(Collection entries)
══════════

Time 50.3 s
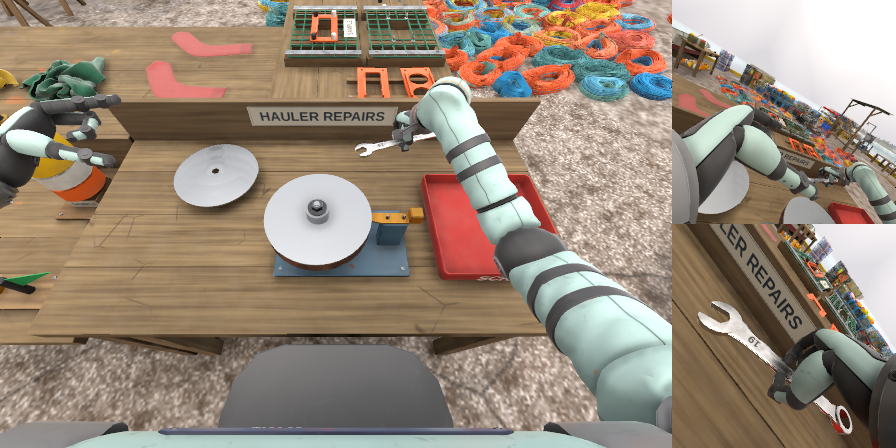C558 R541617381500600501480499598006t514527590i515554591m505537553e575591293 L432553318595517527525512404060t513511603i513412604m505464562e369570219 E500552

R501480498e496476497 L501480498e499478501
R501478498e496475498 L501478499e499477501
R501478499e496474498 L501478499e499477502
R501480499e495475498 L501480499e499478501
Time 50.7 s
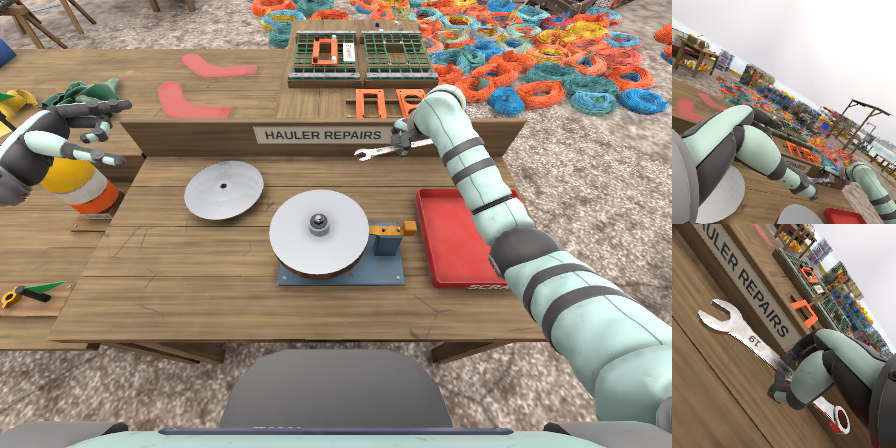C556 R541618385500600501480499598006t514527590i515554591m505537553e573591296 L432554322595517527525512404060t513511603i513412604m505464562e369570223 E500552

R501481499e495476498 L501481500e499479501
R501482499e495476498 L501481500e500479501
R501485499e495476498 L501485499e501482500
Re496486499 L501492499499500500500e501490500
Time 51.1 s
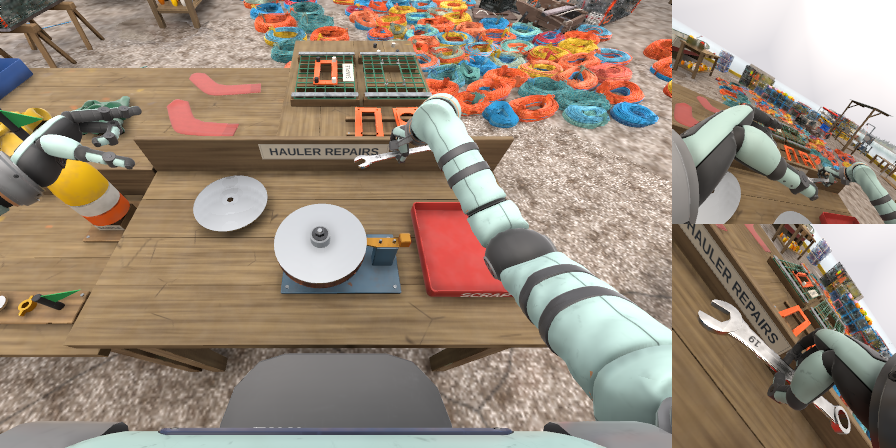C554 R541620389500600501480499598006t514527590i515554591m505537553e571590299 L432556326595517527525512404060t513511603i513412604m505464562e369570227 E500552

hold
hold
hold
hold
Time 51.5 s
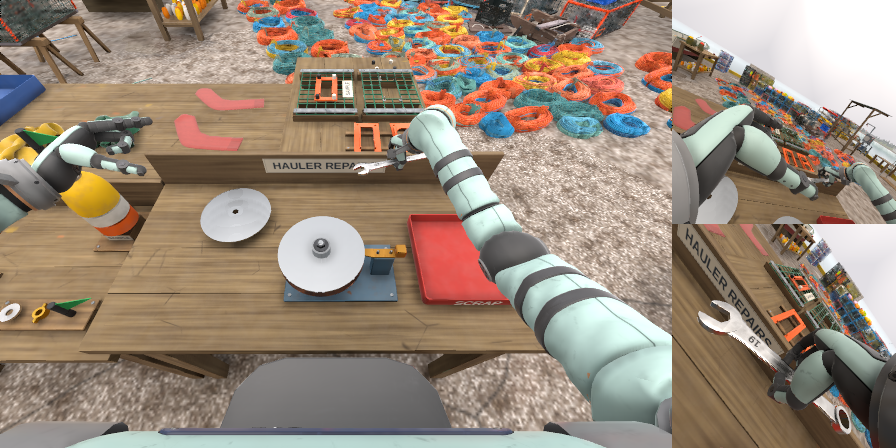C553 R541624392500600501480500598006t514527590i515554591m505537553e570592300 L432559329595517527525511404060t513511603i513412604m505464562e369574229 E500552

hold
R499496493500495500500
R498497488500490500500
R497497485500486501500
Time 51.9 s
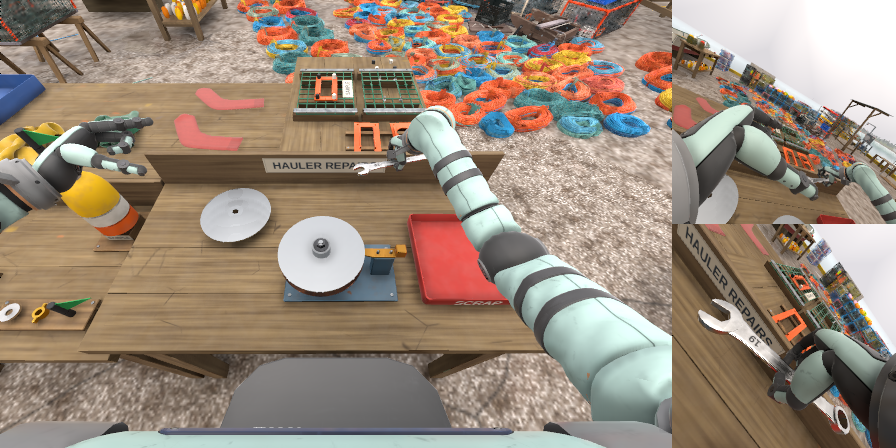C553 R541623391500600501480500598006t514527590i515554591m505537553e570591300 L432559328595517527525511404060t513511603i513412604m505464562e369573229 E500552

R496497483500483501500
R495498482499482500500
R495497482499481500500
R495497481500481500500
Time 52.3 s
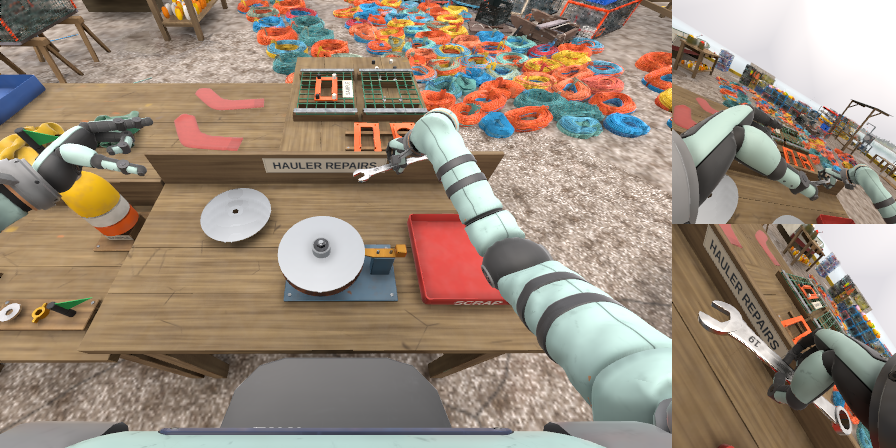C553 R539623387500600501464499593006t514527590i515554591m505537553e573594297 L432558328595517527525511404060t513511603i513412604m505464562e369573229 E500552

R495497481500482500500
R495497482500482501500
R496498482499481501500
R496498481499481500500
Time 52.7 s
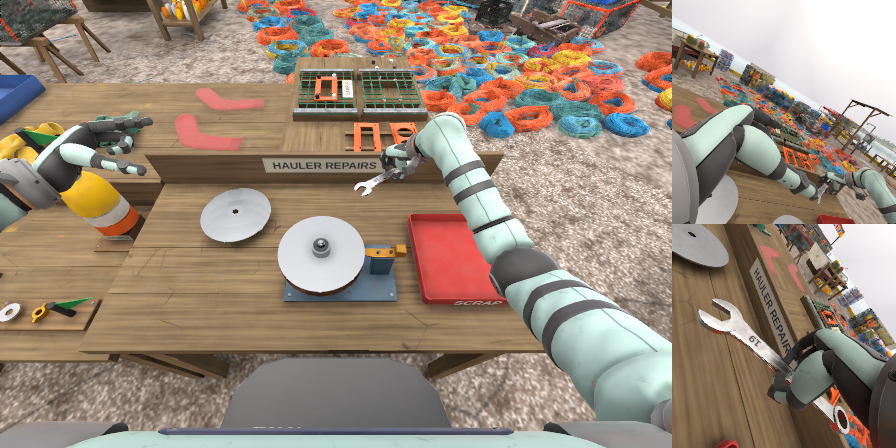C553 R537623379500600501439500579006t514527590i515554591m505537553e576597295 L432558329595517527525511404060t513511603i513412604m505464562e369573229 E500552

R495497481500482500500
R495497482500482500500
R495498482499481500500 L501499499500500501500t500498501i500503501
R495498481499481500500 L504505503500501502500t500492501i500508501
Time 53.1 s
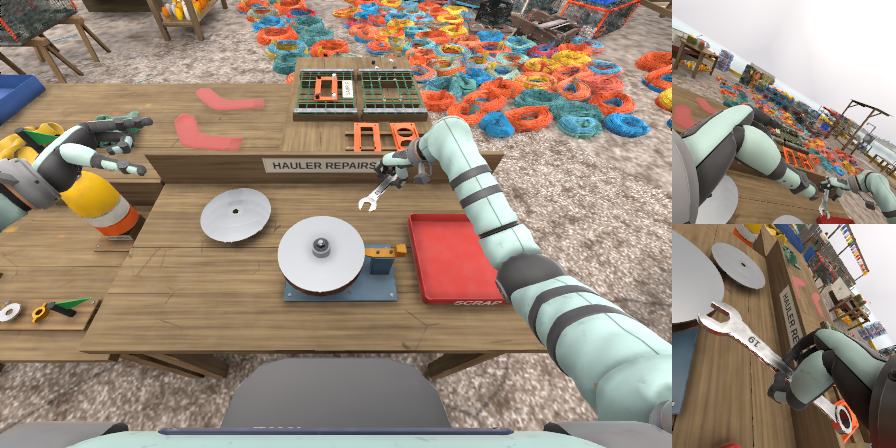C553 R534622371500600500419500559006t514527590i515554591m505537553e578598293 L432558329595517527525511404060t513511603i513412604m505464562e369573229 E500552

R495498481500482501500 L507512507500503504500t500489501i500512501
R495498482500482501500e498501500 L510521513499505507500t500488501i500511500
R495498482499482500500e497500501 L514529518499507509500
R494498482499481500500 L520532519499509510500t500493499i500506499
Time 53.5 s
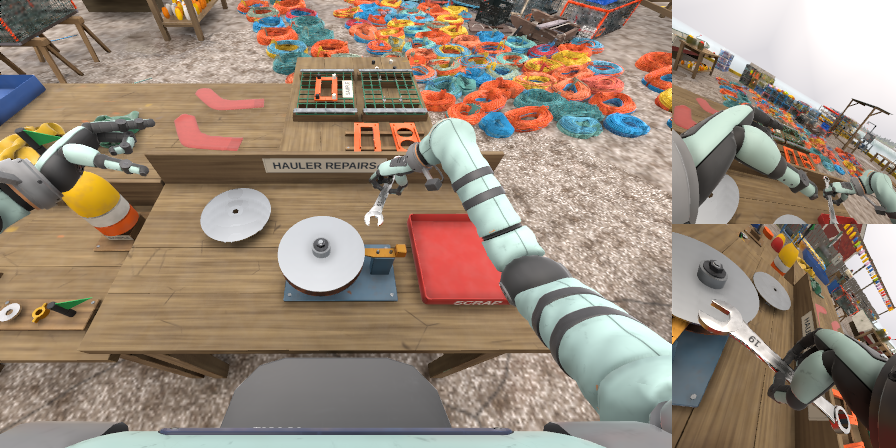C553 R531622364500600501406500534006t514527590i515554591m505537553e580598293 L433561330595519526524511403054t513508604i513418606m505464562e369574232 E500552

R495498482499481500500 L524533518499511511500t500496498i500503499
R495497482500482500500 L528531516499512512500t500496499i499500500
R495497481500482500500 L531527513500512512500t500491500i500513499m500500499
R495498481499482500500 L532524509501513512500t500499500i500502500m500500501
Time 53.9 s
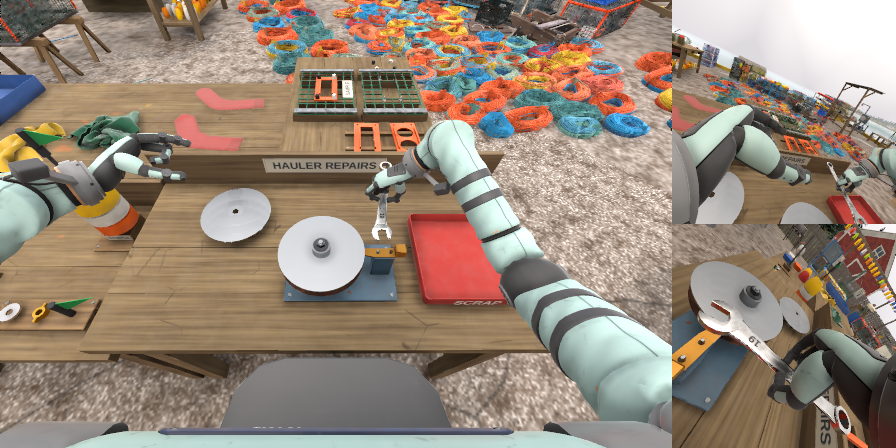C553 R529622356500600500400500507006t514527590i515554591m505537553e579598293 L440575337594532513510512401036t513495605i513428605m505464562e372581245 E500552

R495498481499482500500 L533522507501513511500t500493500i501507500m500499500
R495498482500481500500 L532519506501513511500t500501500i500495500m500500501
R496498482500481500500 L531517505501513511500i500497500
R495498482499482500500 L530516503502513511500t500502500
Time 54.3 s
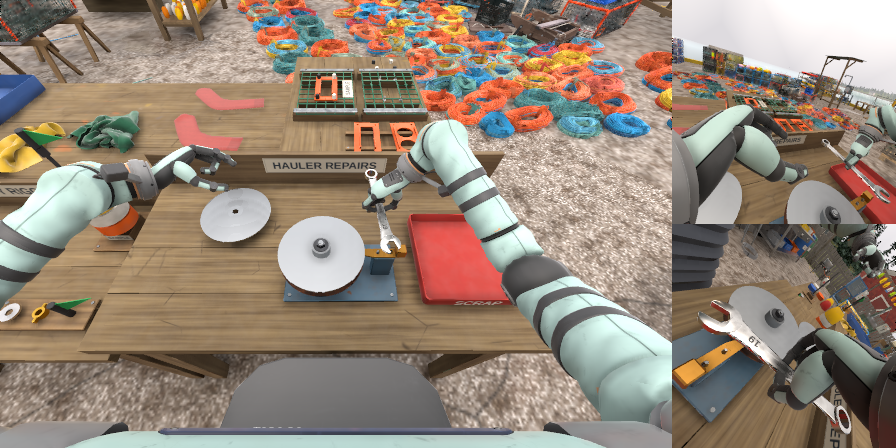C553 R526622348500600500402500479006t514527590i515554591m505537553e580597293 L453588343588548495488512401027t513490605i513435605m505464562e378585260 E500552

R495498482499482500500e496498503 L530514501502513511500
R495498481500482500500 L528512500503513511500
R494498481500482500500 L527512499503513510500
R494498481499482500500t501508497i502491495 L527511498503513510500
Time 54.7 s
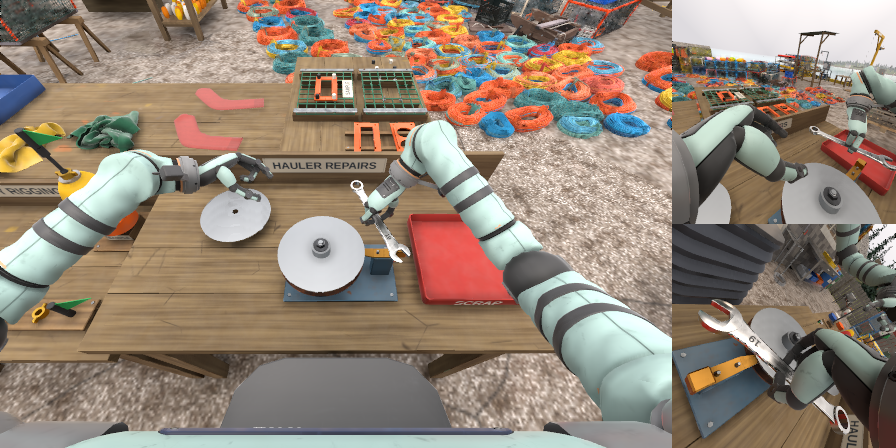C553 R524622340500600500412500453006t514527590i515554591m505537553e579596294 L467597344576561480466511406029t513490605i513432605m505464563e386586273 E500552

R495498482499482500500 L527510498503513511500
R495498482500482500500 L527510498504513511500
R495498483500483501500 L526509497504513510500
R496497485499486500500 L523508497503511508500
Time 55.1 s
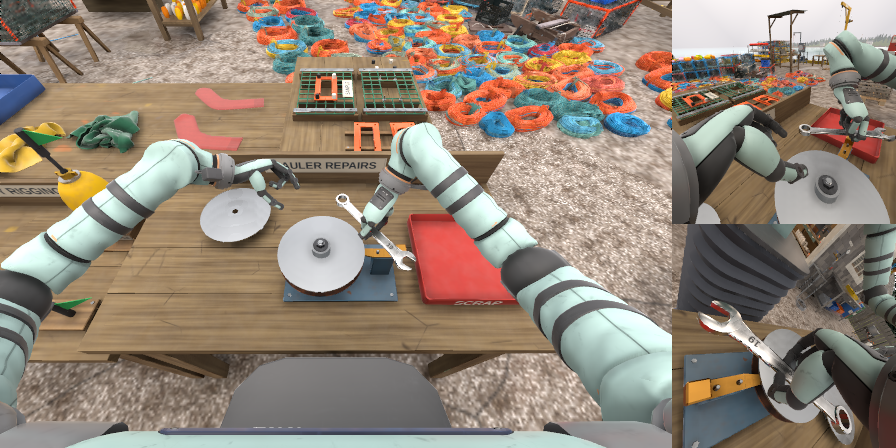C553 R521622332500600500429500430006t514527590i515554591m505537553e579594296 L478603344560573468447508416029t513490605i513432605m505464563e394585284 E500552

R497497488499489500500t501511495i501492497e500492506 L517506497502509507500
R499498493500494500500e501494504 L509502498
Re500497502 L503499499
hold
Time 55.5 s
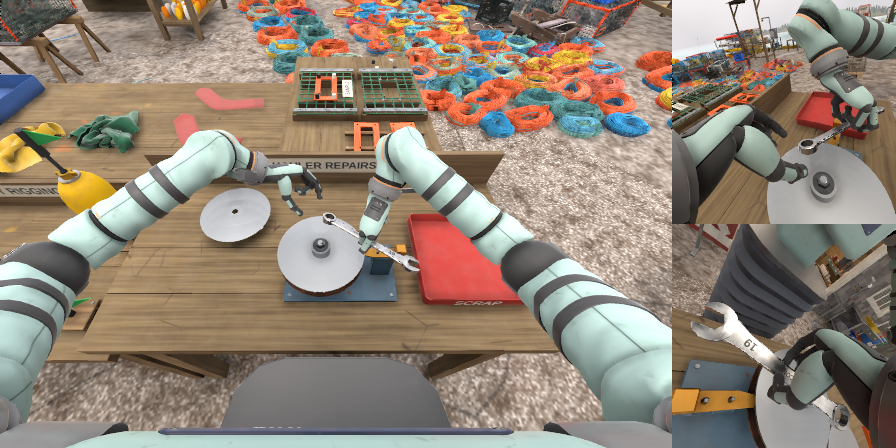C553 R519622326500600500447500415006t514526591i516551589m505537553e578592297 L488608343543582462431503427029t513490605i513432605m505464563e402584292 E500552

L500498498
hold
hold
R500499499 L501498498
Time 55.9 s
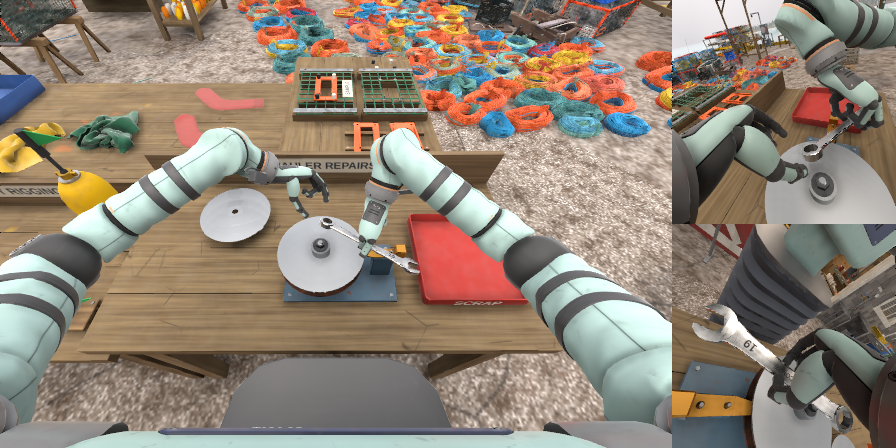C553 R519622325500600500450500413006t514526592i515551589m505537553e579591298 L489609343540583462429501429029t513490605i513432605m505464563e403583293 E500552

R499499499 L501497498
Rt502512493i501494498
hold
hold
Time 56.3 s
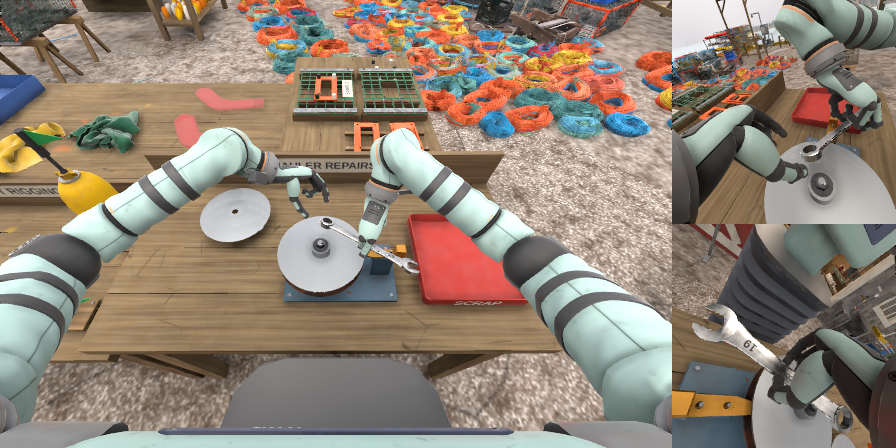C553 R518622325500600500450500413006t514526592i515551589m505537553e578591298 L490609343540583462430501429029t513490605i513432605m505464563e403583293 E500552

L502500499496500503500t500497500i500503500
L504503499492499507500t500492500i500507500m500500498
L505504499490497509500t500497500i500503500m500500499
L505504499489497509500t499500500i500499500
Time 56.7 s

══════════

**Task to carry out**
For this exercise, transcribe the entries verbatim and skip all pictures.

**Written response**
Time 50.3 s
C558 R541617381500600501480499598006t514527590i515554591m505537553e575591293 L432553318595517527525512404060t513511603i513412604m505464562e369570219 E500552

R501480498e496476497 L501480498e499478501
R501478498e496475498 L501478499e499477501
R501478499e496474498 L501478499e499477502
R501480499e495475498 L501480499e499478501
Time 50.7 s
C556 R541618385500600501480499598006t514527590i515554591m505537553e573591296 L432554322595517527525512404060t513511603i513412604m505464562e369570223 E500552

R501481499e495476498 L501481500e499479501
R501482499e495476498 L501481500e500479501
R501485499e495476498 L501485499e501482500
Re496486499 L501492499499500500500e501490500
Time 51.1 s
C554 R541620389500600501480499598006t514527590i515554591m505537553e571590299 L432556326595517527525512404060t513511603i513412604m505464562e369570227 E500552

hold
hold
hold
hold
Time 51.5 s
C553 R541624392500600501480500598006t514527590i515554591m505537553e570592300 L432559329595517527525511404060t513511603i513412604m505464562e369574229 E500552

hold
R499496493500495500500
R498497488500490500500
R497497485500486501500
Time 51.9 s
C553 R541623391500600501480500598006t514527590i515554591m505537553e570591300 L432559328595517527525511404060t513511603i513412604m505464562e369573229 E500552

R496497483500483501500
R495498482499482500500
R495497482499481500500
R495497481500481500500
Time 52.3 s
C553 R539623387500600501464499593006t514527590i515554591m505537553e573594297 L432558328595517527525511404060t513511603i513412604m505464562e369573229 E500552

R495497481500482500500
R495497482500482501500
R496498482499481501500
R496498481499481500500
Time 52.7 s
C553 R537623379500600501439500579006t514527590i515554591m505537553e576597295 L432558329595517527525511404060t513511603i513412604m505464562e369573229 E500552

R495497481500482500500
R495497482500482500500
R495498482499481500500 L501499499500500501500t500498501i500503501
R495498481499481500500 L504505503500501502500t500492501i500508501
Time 53.1 s
C553 R534622371500600500419500559006t514527590i515554591m505537553e578598293 L432558329595517527525511404060t513511603i513412604m505464562e369573229 E500552

R495498481500482501500 L507512507500503504500t500489501i500512501
R495498482500482501500e498501500 L510521513499505507500t500488501i500511500
R495498482499482500500e497500501 L514529518499507509500
R494498482499481500500 L520532519499509510500t500493499i500506499
Time 53.5 s
C553 R531622364500600501406500534006t514527590i515554591m505537553e580598293 L433561330595519526524511403054t513508604i513418606m505464562e369574232 E500552

R495498482499481500500 L524533518499511511500t500496498i500503499
R495497482500482500500 L528531516499512512500t500496499i499500500
R495497481500482500500 L531527513500512512500t500491500i500513499m500500499
R495498481499482500500 L532524509501513512500t500499500i500502500m500500501
Time 53.9 s
C553 R529622356500600500400500507006t514527590i515554591m505537553e579598293 L440575337594532513510512401036t513495605i513428605m505464562e372581245 E500552

R495498481499482500500 L533522507501513511500t500493500i501507500m500499500
R495498482500481500500 L532519506501513511500t500501500i500495500m500500501
R496498482500481500500 L531517505501513511500i500497500
R495498482499482500500 L530516503502513511500t500502500
Time 54.3 s
C553 R526622348500600500402500479006t514527590i515554591m505537553e580597293 L453588343588548495488512401027t513490605i513435605m505464562e378585260 E500552

R495498482499482500500e496498503 L530514501502513511500
R495498481500482500500 L528512500503513511500
R494498481500482500500 L527512499503513510500
R494498481499482500500t501508497i502491495 L527511498503513510500
Time 54.7 s
C553 R524622340500600500412500453006t514527590i515554591m505537553e579596294 L467597344576561480466511406029t513490605i513432605m505464563e386586273 E500552

R495498482499482500500 L527510498503513511500
R495498482500482500500 L527510498504513511500
R495498483500483501500 L526509497504513510500
R496497485499486500500 L523508497503511508500
Time 55.1 s
C553 R521622332500600500429500430006t514527590i515554591m505537553e579594296 L478603344560573468447508416029t513490605i513432605m505464563e394585284 E500552

R497497488499489500500t501511495i501492497e500492506 L517506497502509507500
R499498493500494500500e501494504 L509502498
Re500497502 L503499499
hold
Time 55.5 s
C553 R519622326500600500447500415006t514526591i516551589m505537553e578592297 L488608343543582462431503427029t513490605i513432605m505464563e402584292 E500552

L500498498
hold
hold
R500499499 L501498498
Time 55.9 s
C553 R519622325500600500450500413006t514526592i515551589m505537553e579591298 L489609343540583462429501429029t513490605i513432605m505464563e403583293 E500552

R499499499 L501497498
Rt502512493i501494498
hold
hold
Time 56.3 s
C553 R518622325500600500450500413006t514526592i515551589m505537553e578591298 L490609343540583462430501429029t513490605i513432605m505464563e403583293 E500552

L502500499496500503500t500497500i500503500
L504503499492499507500t500492500i500507500m500500498
L505504499490497509500t500497500i500503500m500500499
L505504499489497509500t499500500i500499500
Time 56.7 s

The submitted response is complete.